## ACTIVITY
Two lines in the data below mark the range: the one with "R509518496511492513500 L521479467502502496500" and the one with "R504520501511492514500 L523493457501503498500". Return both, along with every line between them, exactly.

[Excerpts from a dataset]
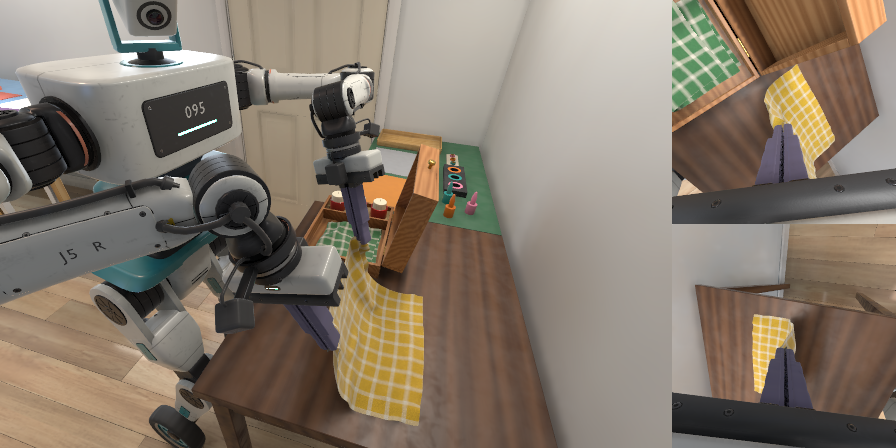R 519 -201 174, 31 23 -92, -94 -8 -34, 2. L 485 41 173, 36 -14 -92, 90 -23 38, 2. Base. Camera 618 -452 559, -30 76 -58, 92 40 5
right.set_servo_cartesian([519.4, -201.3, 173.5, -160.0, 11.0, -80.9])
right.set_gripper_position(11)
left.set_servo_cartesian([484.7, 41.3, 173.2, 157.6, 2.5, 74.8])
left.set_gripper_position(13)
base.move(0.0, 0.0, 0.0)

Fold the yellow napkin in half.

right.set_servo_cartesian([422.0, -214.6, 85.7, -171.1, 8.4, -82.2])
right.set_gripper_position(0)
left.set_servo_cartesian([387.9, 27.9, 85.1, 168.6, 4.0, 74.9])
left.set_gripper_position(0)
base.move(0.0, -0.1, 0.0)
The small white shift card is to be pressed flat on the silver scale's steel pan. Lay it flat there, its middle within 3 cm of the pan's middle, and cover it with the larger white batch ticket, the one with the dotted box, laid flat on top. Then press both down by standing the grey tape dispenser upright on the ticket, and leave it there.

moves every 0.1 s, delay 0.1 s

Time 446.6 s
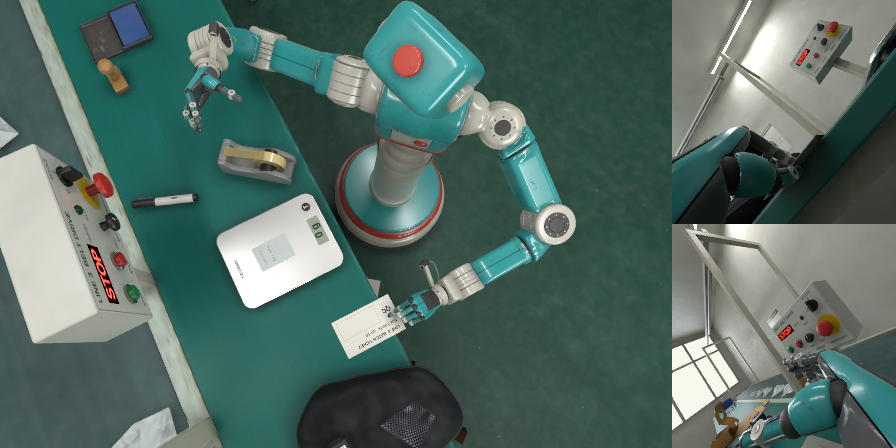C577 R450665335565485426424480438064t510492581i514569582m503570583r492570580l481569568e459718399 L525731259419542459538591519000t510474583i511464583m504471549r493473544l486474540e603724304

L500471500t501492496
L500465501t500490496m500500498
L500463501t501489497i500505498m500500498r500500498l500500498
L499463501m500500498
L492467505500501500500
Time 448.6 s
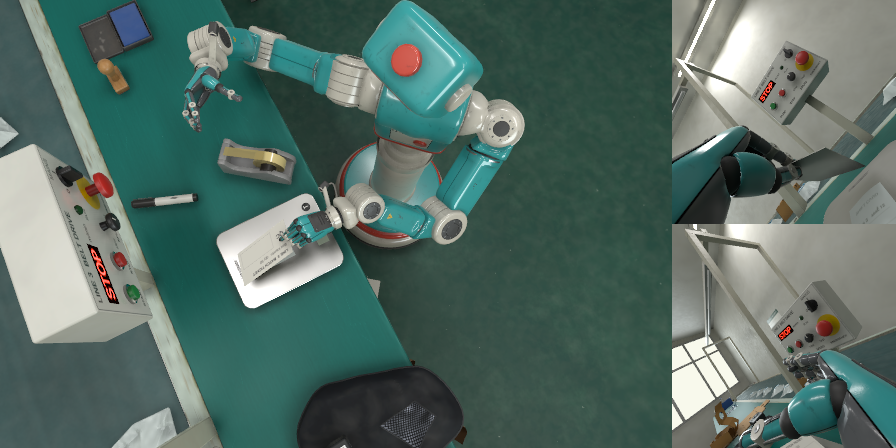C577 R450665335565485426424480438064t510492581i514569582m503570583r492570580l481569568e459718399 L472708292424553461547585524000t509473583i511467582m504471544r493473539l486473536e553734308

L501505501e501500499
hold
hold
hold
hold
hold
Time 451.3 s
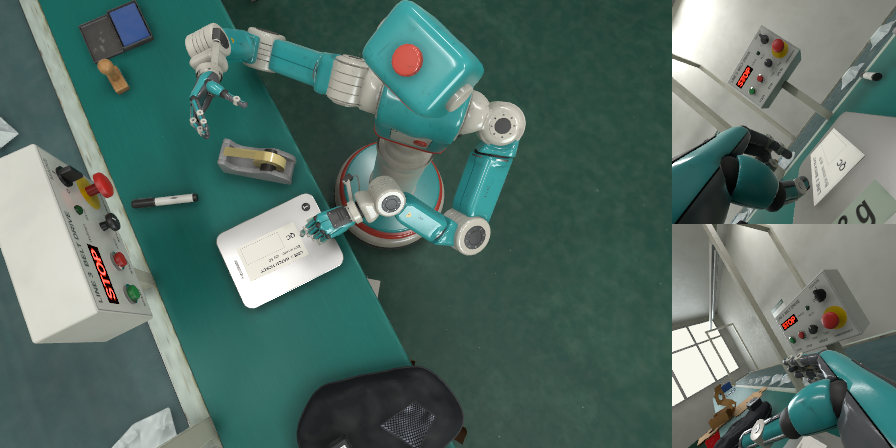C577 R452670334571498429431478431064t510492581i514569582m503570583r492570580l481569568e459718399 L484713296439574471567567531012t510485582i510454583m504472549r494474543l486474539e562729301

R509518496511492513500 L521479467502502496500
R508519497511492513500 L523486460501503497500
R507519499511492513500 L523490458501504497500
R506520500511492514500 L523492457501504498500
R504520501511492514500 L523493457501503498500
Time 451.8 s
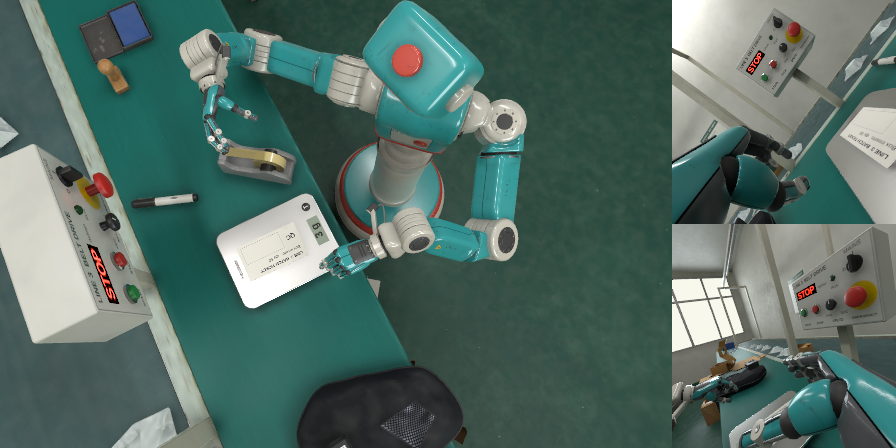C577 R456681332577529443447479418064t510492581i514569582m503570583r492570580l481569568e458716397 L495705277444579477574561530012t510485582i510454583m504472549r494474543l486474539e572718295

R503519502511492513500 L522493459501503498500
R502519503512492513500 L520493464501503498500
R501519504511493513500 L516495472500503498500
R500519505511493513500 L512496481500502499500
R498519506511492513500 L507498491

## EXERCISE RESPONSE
R509518496511492513500 L521479467502502496500
R508519497511492513500 L523486460501503497500
R507519499511492513500 L523490458501504497500
R506520500511492514500 L523492457501504498500
R504520501511492514500 L523493457501503498500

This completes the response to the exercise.